最后,推动体认语言学和诗学的交叉融合。 虽然从多模态话语交际的角度来说,语言交际和视觉交际是两种相互独立的符码系统,模态或模态组构不同,所激活的认知体验有所差异,但是从多模态体认观出发,我们就会发现,事实上在多种符号交际的背后存在某些更深层、更抽象的符码体认机制,如图形—背景、概念隐喻、转喻、概念整合等。 对此,克雷丝等(Kress et al., 1996:188) 明确指出:“语言的信息结构与视觉中的横向组织结构极为相近,这一点也印证了存在某种更深层、更抽象的符码倾向,这些倾向在不同的符号模态中有不同的体现形式而已。”因此,我们不应该把图像结构与语言结构进行简单的机械类比,语言和图像都是心理过程的外在符号表现形式,我们应该探寻其背后共同的心理加工机制 (Gibbons, 2012: 15)——体认机制。 从话语交际的实际过程来说,符号构成的文本是体认的语境,是唯物性基础,具有诱发性,诱发交际接受方的身体反应和心理感知。

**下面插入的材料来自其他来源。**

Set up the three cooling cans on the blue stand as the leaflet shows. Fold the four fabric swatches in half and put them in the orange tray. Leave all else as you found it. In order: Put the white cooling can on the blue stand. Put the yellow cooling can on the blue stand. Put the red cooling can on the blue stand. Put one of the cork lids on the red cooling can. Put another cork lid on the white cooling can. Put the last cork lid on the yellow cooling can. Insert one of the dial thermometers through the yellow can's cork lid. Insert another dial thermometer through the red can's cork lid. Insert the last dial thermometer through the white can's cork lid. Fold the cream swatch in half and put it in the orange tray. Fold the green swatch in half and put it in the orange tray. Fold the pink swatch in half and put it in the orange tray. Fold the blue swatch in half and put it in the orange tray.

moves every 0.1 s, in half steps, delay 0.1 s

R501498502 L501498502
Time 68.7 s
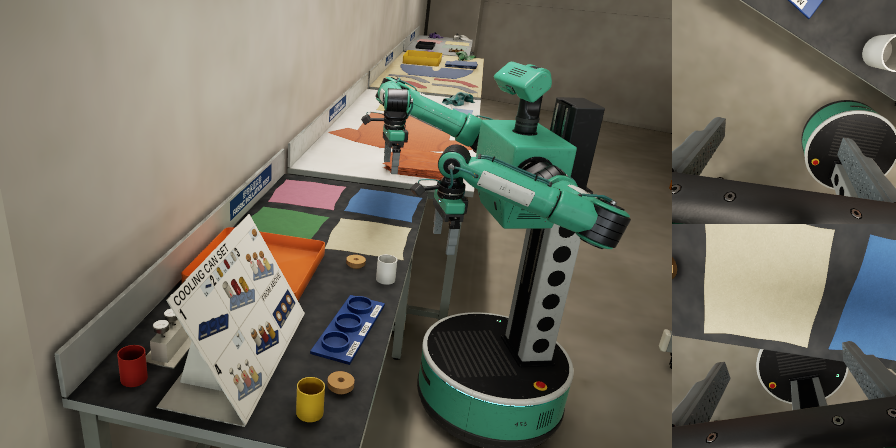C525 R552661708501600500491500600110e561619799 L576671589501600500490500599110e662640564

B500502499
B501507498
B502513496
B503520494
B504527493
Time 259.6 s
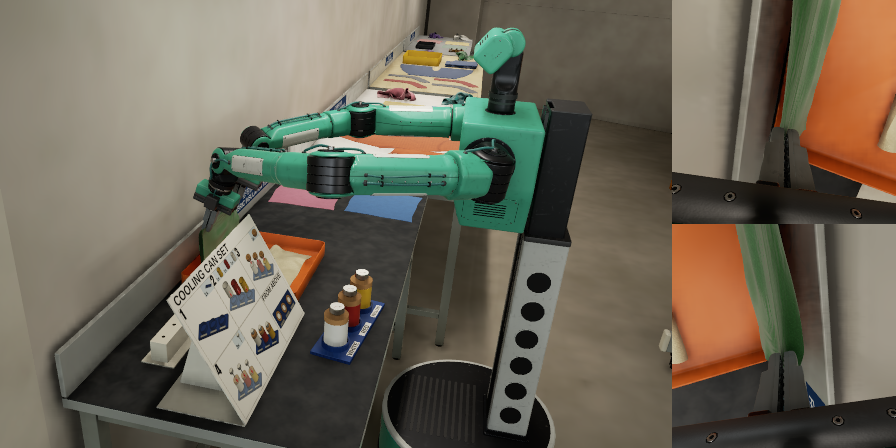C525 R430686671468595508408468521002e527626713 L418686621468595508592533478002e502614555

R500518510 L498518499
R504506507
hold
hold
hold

基于这一认识,多模态体认诗学应该高度重视人的视觉感知(visual perception)结构,理解和阐释人的视觉感知机能(Gordon,1997; Haber et al., 1973; Posner et al.,1997; Styles,1997),如哪些色彩与尺寸特征吸引感知者的注意力,或事物之间的相似如何使感知者把它们视为一类,视知觉调整如何影响心理的认知加工等(Gibbons, 2012: 16)。 基于此,通过既具体又综合的多模态体认分析,体认语言学所阐述的“体认”性分析可以被拓展到多模态话语交际层面,拓展其应用范围,而多模态文学交流体认的独特性也可以反过来丰富体认语言学的理论意蕴,在更高维度上推动体认语言学和诗学的交叉融合。

3 结语

作为共同关注后现代哲学和文化思潮的两大研究领域,体认语言学和多模态认知诗学在理论观点和应用分析方面存在诸多相同、相通之处,如都强调符号的认知性和社会性,都强调身体体验与认知加工的互动,都遵循“现实—认知—语言 (符号)”原则,阐释体认性。 多模态认知诗学对多模态文学交流过程中体认的多模态性、交互性、复杂系统性的论述,为体认语言学开辟了一个新视角,丰富了语言体认观的内涵,拓展了其应用范畴。

本文提出应从拓宽体认语言学的外延、丰富体认语言学的理论蕴含、推动体认语言学和诗学的交叉融合三个方面,构建和推动“多模态体认诗学”研究。 多模态体认诗学研究不但可以从真实读者体认角度“打破语言和图像研究之间的藩篱”(Kress et al., 1996: 183),阐释多模态文学交流的意义和价值,还可以从更深层的超越具体符码表征机制的角度,推动体认符号学研究。 本研究从文学和语言学跨学科视野,探讨人类符号交际的体认性,有助于在后现代语境下切实推动多领域的互动交流对话,践行体认语言学的后现代主义哲学观,推动学术研究更加多元和开放。